Mr. Vance, who served in the Marines and was deployed to Iraq in 2005, has accused Mr. Walz of “stolen valor.” He said Mr. Walz falsely claimed that he fought in a war and retired from his Army National Guard as it prepared to deploy to Iraq.
Democrats dismissed the criticism, though the Harris campaign had to tweak Mr. Walz’s biography on the website that had repeated his longtime public claim of an inflated rank when he retired from the National Guard.
Sherry Strothers, a delegate from Nevada who served in the Navy, called the allegations “an egregious slap in the face” to all veterans.
Ms. Harris is hoping the mix of working-class appeal and liberal track record will shore up her base and appeal to independents across the Midwestern battleground states.
A Nebraska native, Mr. Walz was a high school social studies teacher and football coach in Mankato, Minnesota, about 80 miles south of Minneapolis.
During his time as a high school teacher, Mr. Walz was the faculty adviser for the school’s first gay-straight alliance chapter in 1999.
Mr. Paz, who is an LGBTQ delegate, said Mr. Walz’s outreach to the LGBTQ community was courageous.
“It was huge,” he said. “If there was a teacher at my high school that would have been as brave as Tim Walz, I wouldn’t have had to come out at 34. This is a leader.”

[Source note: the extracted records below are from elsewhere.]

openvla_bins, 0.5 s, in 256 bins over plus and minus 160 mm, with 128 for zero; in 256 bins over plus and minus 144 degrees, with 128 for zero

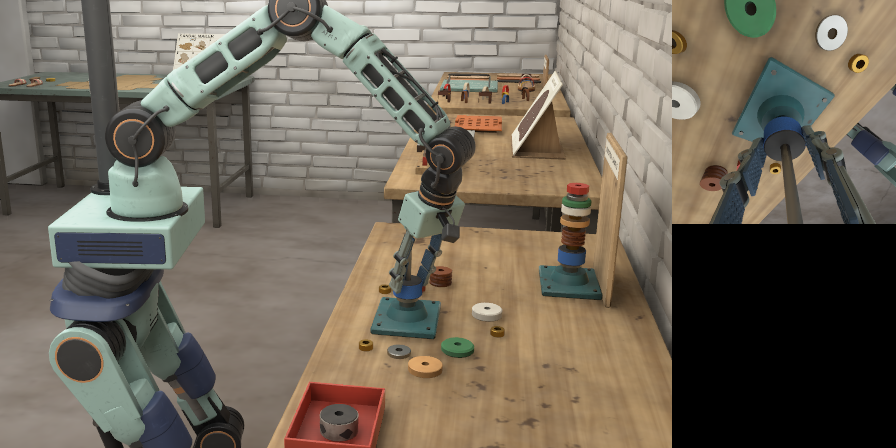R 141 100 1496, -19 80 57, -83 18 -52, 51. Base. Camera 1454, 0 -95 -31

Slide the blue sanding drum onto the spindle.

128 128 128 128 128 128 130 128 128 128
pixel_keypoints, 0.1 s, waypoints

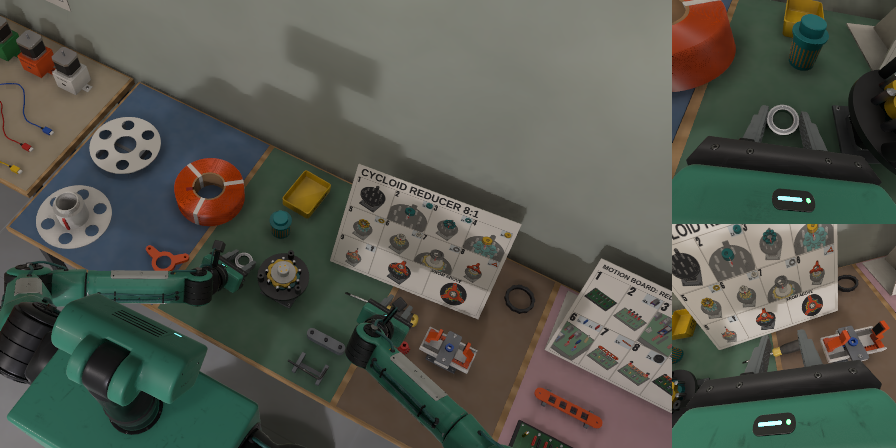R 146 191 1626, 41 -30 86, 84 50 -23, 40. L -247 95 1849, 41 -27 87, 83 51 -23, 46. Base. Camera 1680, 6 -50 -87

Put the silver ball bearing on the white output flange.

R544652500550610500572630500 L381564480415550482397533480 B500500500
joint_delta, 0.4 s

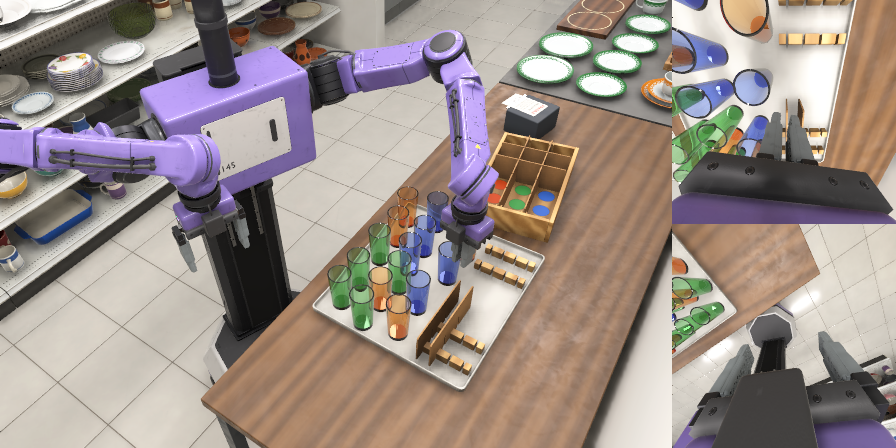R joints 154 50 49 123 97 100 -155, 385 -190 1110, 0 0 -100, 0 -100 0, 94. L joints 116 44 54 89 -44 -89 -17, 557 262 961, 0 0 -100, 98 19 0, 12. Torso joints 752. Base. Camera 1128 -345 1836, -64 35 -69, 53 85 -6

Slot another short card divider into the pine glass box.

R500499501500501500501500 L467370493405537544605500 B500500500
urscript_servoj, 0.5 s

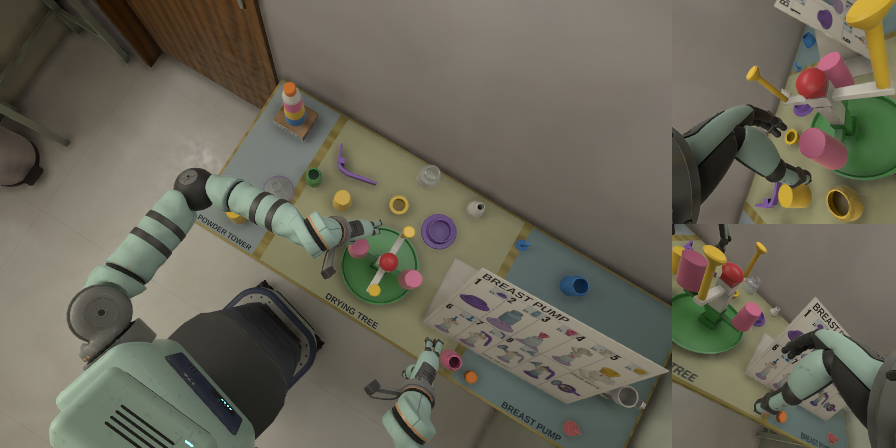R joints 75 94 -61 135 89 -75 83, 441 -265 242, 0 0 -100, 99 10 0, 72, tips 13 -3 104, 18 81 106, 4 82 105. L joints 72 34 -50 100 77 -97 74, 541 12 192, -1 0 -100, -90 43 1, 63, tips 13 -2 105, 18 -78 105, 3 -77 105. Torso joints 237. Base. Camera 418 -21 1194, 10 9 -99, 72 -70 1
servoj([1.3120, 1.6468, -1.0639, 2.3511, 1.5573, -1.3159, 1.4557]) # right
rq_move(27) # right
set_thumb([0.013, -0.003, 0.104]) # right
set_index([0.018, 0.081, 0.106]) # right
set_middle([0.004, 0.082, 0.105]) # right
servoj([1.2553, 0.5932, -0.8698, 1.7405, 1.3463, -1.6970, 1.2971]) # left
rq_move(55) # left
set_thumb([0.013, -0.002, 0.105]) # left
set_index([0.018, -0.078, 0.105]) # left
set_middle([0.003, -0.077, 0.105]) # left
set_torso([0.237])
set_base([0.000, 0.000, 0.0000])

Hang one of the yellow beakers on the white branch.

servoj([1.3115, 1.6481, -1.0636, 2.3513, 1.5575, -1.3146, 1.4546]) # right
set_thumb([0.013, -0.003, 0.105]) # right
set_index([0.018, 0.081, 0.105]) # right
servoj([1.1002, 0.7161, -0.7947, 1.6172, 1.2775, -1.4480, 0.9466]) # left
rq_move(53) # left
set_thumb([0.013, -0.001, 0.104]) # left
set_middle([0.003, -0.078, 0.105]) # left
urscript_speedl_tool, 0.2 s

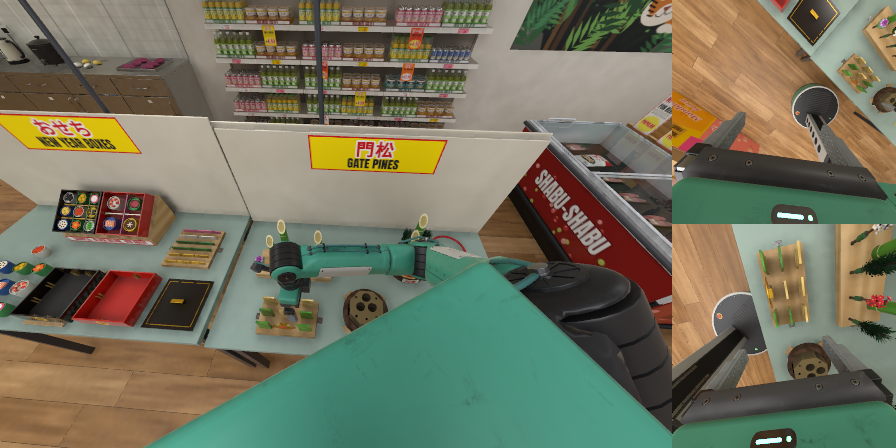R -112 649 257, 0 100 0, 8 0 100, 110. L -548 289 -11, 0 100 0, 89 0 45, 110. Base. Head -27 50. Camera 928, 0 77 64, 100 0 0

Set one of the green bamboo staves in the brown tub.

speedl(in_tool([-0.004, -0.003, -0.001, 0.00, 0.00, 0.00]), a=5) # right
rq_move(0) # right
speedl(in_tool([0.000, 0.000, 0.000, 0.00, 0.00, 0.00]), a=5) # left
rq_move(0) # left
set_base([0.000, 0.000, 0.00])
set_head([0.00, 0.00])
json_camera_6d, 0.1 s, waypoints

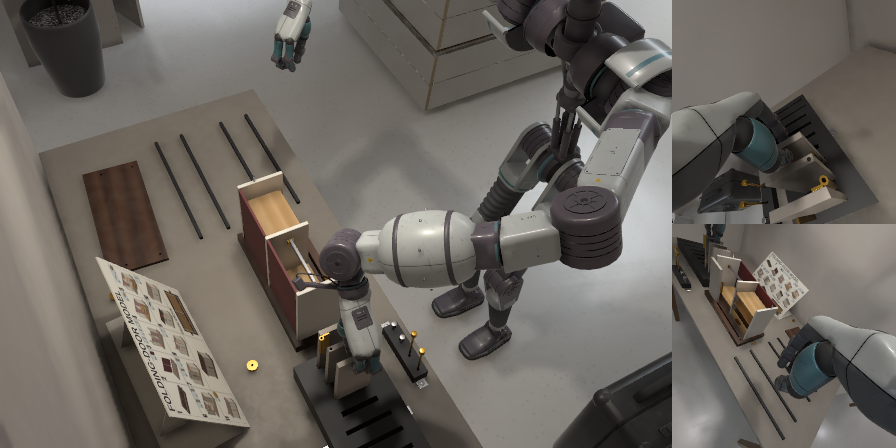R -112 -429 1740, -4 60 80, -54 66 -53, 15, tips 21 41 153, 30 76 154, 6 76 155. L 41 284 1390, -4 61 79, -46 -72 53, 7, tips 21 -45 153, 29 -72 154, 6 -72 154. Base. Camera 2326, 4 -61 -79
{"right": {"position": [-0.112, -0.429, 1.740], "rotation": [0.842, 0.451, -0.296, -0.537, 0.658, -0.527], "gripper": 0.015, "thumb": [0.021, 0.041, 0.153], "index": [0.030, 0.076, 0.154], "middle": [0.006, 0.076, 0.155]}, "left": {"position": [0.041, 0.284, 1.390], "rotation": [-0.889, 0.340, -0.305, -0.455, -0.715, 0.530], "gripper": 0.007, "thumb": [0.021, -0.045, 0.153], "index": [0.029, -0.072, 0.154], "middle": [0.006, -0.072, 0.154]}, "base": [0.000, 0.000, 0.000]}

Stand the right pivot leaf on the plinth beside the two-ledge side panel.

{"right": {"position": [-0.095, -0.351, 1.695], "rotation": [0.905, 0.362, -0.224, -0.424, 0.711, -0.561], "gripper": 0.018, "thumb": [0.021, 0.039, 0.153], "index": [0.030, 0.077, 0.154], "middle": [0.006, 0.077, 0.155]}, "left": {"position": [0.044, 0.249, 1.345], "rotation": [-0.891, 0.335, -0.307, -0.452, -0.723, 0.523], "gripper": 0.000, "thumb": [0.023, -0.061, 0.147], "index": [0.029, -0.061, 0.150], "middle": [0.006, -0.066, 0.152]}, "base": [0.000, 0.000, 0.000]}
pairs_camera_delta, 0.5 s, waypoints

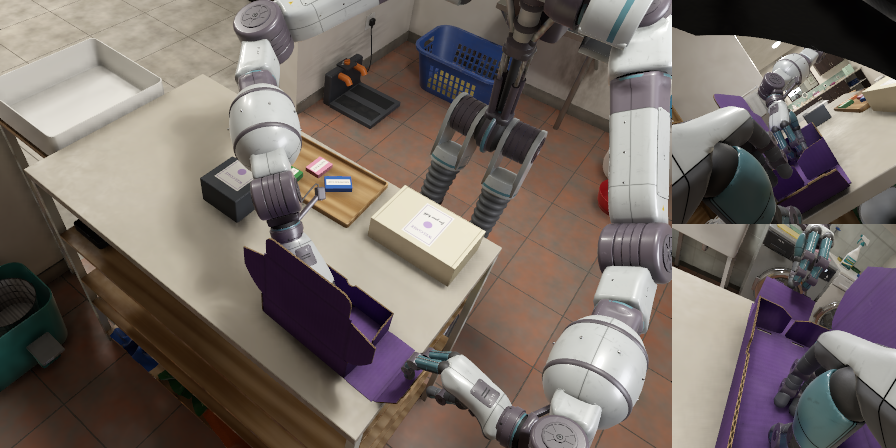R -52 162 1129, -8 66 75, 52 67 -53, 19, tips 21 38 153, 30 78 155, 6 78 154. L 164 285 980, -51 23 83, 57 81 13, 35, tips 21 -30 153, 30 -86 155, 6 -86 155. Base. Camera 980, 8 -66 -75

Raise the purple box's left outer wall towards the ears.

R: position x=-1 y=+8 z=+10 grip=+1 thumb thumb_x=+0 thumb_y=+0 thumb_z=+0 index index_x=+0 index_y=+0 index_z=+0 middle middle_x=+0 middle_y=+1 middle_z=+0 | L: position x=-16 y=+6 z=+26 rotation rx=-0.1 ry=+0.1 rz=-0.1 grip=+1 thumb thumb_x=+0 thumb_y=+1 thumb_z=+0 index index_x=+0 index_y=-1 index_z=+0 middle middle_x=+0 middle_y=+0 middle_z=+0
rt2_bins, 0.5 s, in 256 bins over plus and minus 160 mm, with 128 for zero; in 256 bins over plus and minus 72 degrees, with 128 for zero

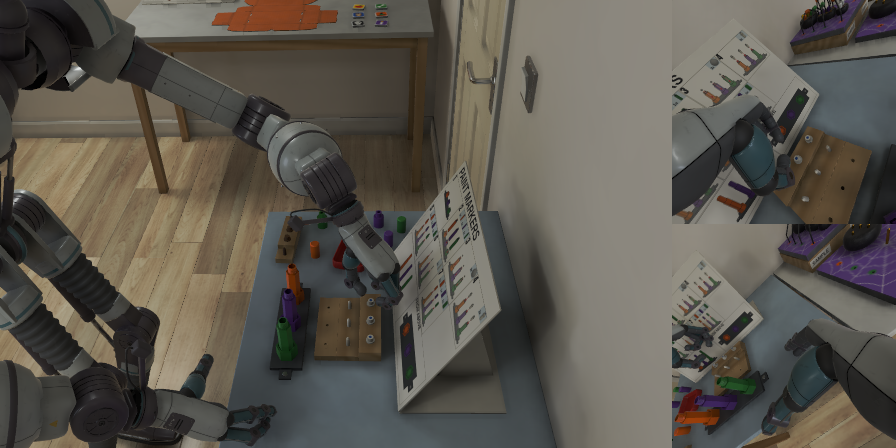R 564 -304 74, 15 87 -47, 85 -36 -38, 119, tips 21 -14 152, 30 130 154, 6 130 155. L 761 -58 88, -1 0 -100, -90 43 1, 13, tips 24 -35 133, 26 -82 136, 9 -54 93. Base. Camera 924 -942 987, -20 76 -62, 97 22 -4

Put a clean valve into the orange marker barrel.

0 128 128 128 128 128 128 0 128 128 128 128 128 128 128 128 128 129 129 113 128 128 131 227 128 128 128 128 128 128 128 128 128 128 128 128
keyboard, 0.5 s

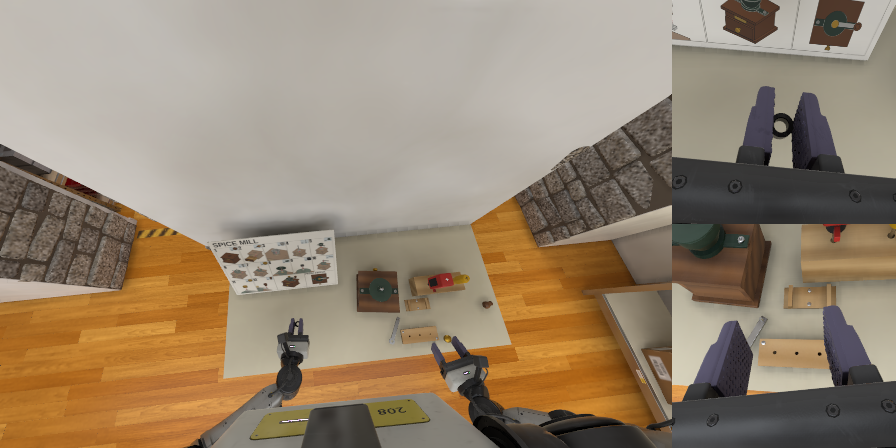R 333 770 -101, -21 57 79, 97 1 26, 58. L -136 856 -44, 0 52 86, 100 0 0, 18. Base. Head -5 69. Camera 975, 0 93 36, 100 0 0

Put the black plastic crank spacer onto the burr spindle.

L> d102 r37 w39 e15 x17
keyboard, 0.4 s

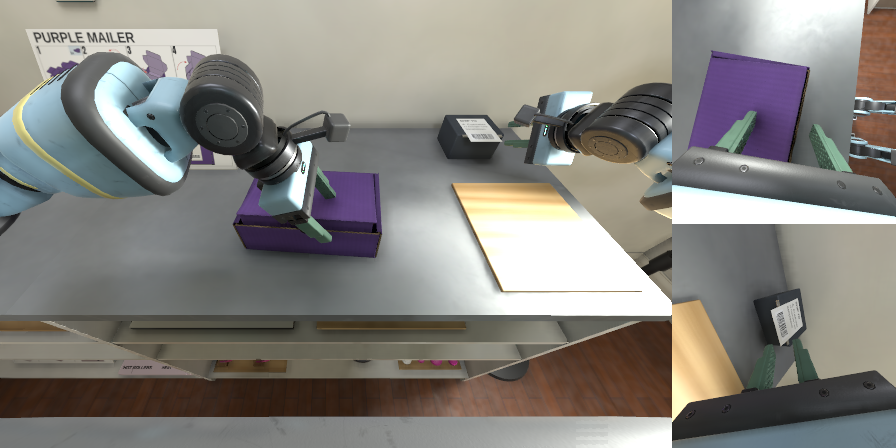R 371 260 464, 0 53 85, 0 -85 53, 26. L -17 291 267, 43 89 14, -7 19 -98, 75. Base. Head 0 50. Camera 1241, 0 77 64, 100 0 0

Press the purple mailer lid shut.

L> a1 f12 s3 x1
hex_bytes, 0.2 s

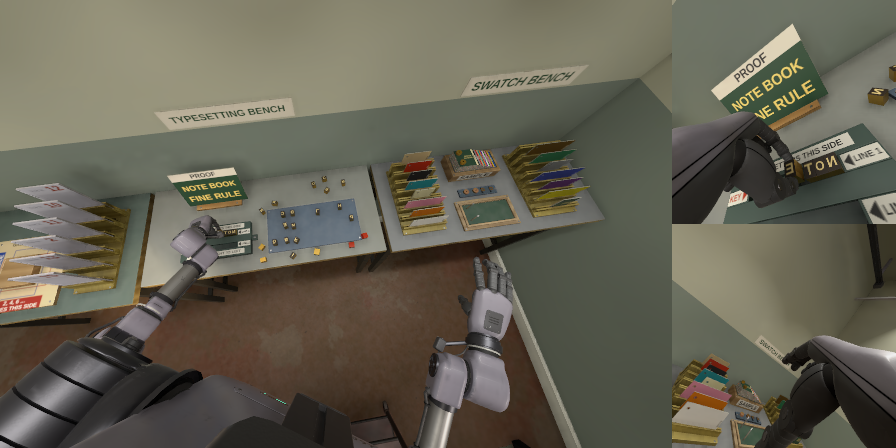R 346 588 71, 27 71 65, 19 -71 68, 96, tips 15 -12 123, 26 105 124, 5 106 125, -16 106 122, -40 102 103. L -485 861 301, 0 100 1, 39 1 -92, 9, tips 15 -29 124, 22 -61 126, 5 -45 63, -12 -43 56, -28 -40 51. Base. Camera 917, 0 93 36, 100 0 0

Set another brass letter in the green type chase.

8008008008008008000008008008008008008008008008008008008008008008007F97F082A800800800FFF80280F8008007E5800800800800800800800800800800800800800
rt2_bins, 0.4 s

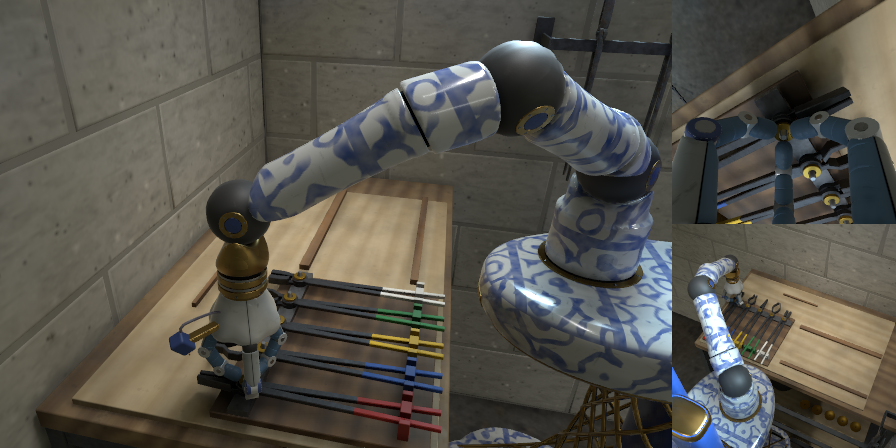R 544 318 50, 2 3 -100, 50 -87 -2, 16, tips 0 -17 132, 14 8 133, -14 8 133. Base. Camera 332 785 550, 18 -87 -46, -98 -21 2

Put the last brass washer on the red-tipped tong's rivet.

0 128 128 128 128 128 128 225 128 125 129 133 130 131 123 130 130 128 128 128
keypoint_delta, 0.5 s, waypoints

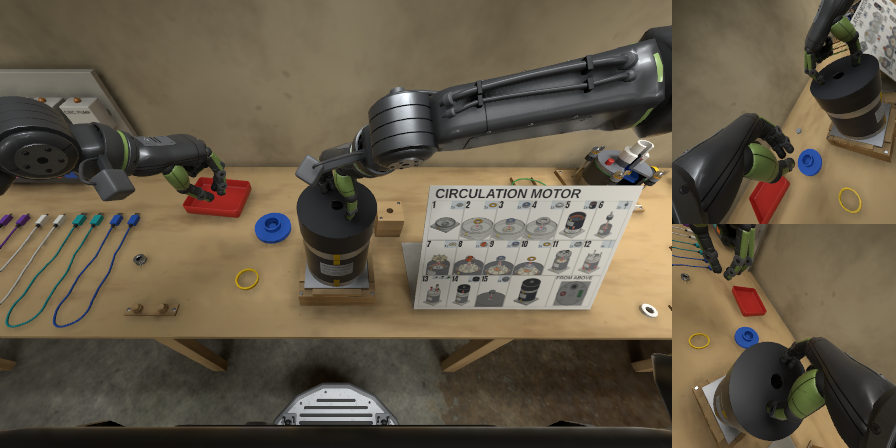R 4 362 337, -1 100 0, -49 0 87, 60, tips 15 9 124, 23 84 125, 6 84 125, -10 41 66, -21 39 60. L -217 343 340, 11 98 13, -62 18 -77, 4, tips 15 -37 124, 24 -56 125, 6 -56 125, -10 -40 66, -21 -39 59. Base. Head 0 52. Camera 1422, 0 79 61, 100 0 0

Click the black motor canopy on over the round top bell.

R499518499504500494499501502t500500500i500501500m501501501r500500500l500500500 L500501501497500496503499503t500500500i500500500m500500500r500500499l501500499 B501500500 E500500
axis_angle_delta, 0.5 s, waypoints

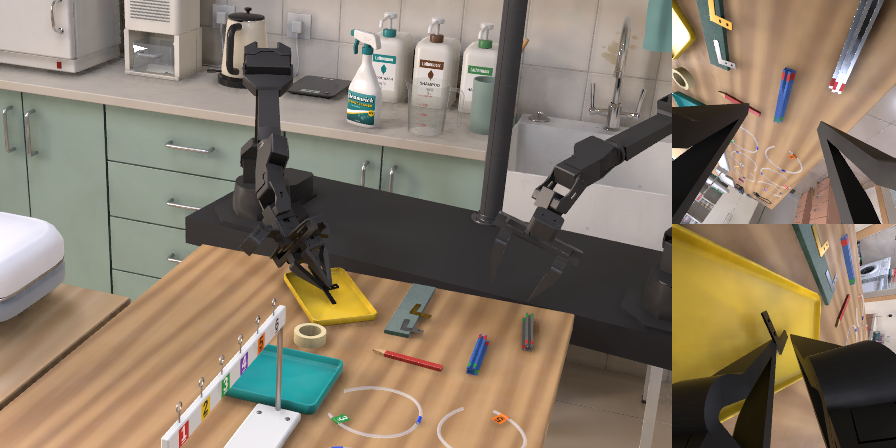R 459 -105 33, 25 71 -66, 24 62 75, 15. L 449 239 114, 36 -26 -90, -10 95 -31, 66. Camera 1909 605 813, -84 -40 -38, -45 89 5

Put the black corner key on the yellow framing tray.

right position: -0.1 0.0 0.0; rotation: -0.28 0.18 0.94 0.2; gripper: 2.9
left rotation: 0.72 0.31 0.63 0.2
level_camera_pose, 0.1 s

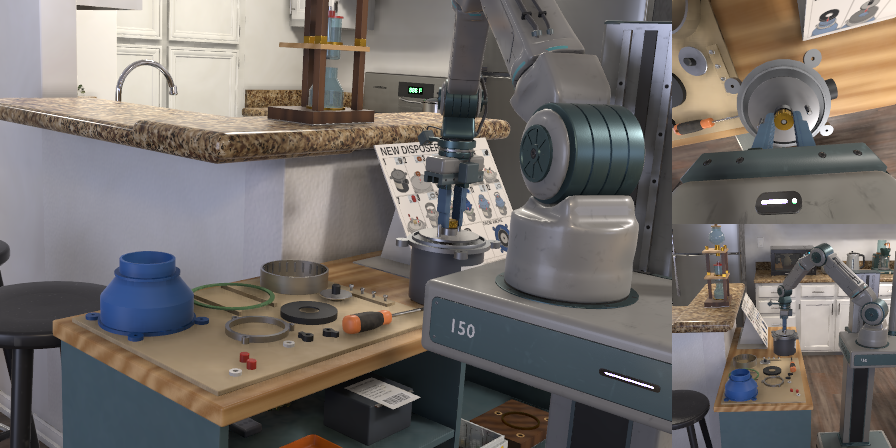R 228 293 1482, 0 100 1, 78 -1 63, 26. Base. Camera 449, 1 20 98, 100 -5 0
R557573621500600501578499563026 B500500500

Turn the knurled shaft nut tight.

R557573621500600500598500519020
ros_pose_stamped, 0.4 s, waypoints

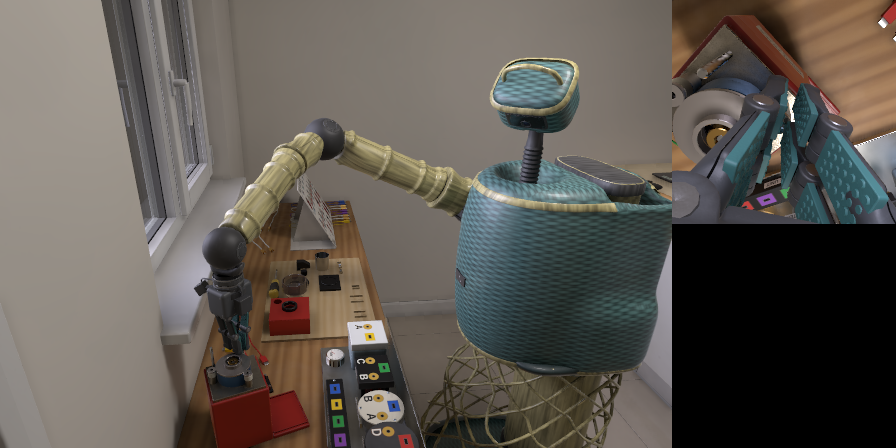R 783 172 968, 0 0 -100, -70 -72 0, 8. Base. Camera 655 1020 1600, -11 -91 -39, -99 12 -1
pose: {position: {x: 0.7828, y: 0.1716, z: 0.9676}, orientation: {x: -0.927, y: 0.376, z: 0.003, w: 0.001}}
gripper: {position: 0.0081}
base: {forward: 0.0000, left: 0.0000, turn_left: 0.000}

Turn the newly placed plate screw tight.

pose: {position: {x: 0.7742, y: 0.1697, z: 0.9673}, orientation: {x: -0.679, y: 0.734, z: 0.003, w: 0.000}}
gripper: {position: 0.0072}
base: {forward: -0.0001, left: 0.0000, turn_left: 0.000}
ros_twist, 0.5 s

Mr. Walz was a relative centrist during his time in the House. He received high marks from the National Rifle Association and was frequently ranked among the most bipartisan members of Congress. More than half the bills he co-sponsored were introduced by Republicans.
An avid hunter, Mr. Walz was an NRA darling while in Congress and earned an endorsement and donations from the powerful gun lobby.
After the February 2018 mass shooting at a high school in Parkland, Florida, however, Mr. Walz began championing firearms restrictions.
He has spoken out in favor of an assault weapons ban — a position he shares with Ms. Harris.
During his time in the governor’s mansion, Mr. Walz has moved further to the political left. He signed bills tightening gun restrictions, legalizing recreational marijuana, expanding abortion access and placing new taxes on corporations operating in the state.
He also raised taxes at a time when other governors were lowering them.